Equatorial Future Earnings Per Share Growth
Risks
What could happen that would invalidate this narrative?- Persistent curtailment challenges in the renewables segment could limit further growth in wind and solar output, introducing volatility and capping revenue and earnings potential from these assets, especially as grid constraints persist and regulatory or technical solutions remain uncertain.
- High and rising capital expenditures-which reached R$2.7 billion in the quarter and are largely directed to distribution-could pressure free cash flow and require sustained access to affordable financing; in a higher interest rate environment or during periods of tighter credit, this may compress net margins and increase refinancing risk.
- Decreasing or stagnant transmission EBITDA-down 11.4% this quarter due to asset deconsolidation and possibly reduced participation in future sector opportunities-could signal declining revenue and earnings contribution from this business line over time.
- Uncertainty in regulatory and tax outcomes (such as the DI case concerning PIS/COFINS credits and ongoing concession renewals awaiting approval by authorities) leaves Equatorial exposed to adverse rulings or delays, which could negatively affect both revenue predictability and net profit margins.
- Selective participation in new water and sewage auction opportunities-driven by management's preference for only "attractive" returns-may limit growth and diversification prospects, potentially resulting in slower long-term revenue growth if sector expansion opportunities are missed.
Valuation
How have all the factors above been brought together to estimate a fair value?- The analysts have a consensus price target of R$44.006 for Equatorial based on their expectations of its future earnings growth, profit margins and other risk factors. However, there is a degree of disagreement amongst analysts, with the most bullish reporting a price target of R$50.1, and the most bearish reporting a price target of just R$40.0.

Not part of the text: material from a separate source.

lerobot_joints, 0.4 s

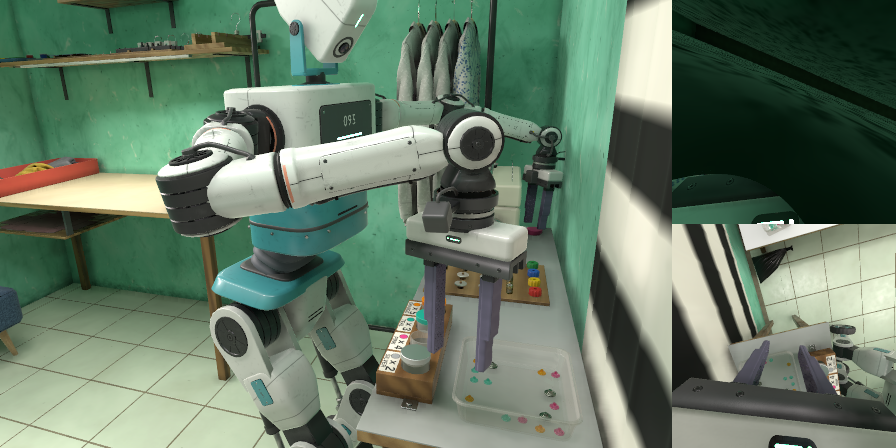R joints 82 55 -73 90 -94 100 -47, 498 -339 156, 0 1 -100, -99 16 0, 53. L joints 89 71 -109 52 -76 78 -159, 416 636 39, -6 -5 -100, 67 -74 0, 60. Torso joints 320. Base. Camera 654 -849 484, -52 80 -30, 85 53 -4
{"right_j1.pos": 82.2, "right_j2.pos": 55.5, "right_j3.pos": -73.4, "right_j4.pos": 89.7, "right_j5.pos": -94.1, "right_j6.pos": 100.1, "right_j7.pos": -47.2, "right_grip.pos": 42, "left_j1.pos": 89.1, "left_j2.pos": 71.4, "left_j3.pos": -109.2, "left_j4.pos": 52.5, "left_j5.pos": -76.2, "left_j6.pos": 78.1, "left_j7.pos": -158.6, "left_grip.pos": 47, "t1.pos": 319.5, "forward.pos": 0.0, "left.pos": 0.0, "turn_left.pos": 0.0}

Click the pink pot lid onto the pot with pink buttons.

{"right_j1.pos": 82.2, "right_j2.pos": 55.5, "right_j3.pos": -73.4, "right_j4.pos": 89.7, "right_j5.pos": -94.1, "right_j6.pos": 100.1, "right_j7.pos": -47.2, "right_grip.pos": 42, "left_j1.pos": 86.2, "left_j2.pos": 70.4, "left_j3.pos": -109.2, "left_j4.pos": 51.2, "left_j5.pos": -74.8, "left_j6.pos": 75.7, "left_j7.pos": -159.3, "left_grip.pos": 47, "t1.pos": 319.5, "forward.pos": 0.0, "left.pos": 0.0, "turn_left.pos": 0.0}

- In order for you to agree with the analyst's consensus, you'd need to believe that by 2028, revenues will be R$39.4 billion, earnings will come to R$4.7 billion, and it would be trading on a PE ratio of 23.9x, assuming you use a discount rate of 18.2%.

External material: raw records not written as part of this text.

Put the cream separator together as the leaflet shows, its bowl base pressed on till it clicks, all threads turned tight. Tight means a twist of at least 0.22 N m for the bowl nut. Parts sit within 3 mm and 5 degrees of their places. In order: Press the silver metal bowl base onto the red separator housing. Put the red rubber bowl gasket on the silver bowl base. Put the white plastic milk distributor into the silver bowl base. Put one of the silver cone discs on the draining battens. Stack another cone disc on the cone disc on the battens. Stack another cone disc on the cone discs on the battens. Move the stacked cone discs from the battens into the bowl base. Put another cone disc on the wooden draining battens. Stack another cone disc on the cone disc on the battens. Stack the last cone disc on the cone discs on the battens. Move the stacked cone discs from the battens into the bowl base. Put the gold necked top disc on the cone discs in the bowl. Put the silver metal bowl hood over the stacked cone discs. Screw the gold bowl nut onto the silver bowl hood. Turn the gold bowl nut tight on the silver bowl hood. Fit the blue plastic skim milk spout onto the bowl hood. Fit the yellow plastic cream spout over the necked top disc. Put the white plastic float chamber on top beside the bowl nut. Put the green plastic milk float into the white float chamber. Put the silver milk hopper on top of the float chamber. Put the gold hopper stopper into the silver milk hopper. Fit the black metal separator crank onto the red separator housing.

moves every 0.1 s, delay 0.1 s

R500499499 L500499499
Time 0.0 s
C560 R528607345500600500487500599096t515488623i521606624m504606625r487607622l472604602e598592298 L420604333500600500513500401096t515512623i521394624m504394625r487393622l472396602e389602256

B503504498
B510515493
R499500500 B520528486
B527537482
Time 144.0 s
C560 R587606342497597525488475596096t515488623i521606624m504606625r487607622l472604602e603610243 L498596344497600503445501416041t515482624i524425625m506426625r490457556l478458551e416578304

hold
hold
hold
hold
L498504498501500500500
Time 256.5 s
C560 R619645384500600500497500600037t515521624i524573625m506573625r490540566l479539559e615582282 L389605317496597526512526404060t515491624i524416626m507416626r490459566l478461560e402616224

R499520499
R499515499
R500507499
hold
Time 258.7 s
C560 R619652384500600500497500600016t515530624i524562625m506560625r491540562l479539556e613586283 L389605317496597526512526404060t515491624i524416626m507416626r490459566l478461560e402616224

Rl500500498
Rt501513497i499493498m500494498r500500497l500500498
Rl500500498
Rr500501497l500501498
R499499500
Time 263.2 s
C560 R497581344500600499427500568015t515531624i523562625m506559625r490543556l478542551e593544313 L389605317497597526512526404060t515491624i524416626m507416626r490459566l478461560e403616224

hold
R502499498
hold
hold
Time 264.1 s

- Given the current share price of R$35.58, the analyst price target of R$44.01 is 19.1% higher.
- We always encourage you to reach your own conclusions though. So sense check these analyst numbers against your own assumptions and expectations based on your understanding of the business and what you believe is probable.

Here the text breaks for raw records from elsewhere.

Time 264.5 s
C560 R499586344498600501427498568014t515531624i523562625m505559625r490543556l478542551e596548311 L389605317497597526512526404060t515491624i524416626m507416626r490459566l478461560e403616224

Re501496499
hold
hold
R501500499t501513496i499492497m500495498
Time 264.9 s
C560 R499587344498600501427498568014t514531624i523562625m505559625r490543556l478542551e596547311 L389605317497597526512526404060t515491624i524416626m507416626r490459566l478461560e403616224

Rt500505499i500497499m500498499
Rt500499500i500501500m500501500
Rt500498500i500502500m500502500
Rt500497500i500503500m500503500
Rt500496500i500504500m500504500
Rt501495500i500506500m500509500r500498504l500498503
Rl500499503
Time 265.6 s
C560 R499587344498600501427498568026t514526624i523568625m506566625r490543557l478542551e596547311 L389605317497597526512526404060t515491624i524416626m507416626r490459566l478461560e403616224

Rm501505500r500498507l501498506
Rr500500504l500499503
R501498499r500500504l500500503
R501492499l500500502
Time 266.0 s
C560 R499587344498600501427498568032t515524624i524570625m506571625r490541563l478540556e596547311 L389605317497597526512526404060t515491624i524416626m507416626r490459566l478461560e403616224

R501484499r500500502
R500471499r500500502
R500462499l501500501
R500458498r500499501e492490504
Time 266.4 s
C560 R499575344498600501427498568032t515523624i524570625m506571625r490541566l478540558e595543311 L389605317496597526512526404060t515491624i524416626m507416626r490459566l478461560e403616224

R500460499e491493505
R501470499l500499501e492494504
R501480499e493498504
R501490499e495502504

How well do narratives help inform your perspective?
Disclaimer
AnalystConsensusTarget is a tool utilizing a Large Language Model (LLM) that ingests data on consensus price targets, forecasted revenue and earnings figures, as well as the transcripts of earnings calls to produce qualitative analysis. The narratives produced by AnalystConsensusTarget are general in nature and are based solely on analyst data and publicly-available material published by the respective companies. These scenarios are not indicative of the company's future performance and are exploratory in nature. Simply Wall St has no position in the company(s) mentioned. Simply Wall St may provide the securities issuer or related entities with website advertising services for a fee, on an arm's length basis. These relationships have no impact on the way we conduct our business, the content we host, or how our content is served to users. The price targets and estimates used are consensus data, and do not constitute a recommendation to buy or sell any stock, and they do not take account of your objectives, or your financial situation. Note that AnalystConsensusTarget's analysis may not factor in the latest price-sensitive company announcements or qualitative material.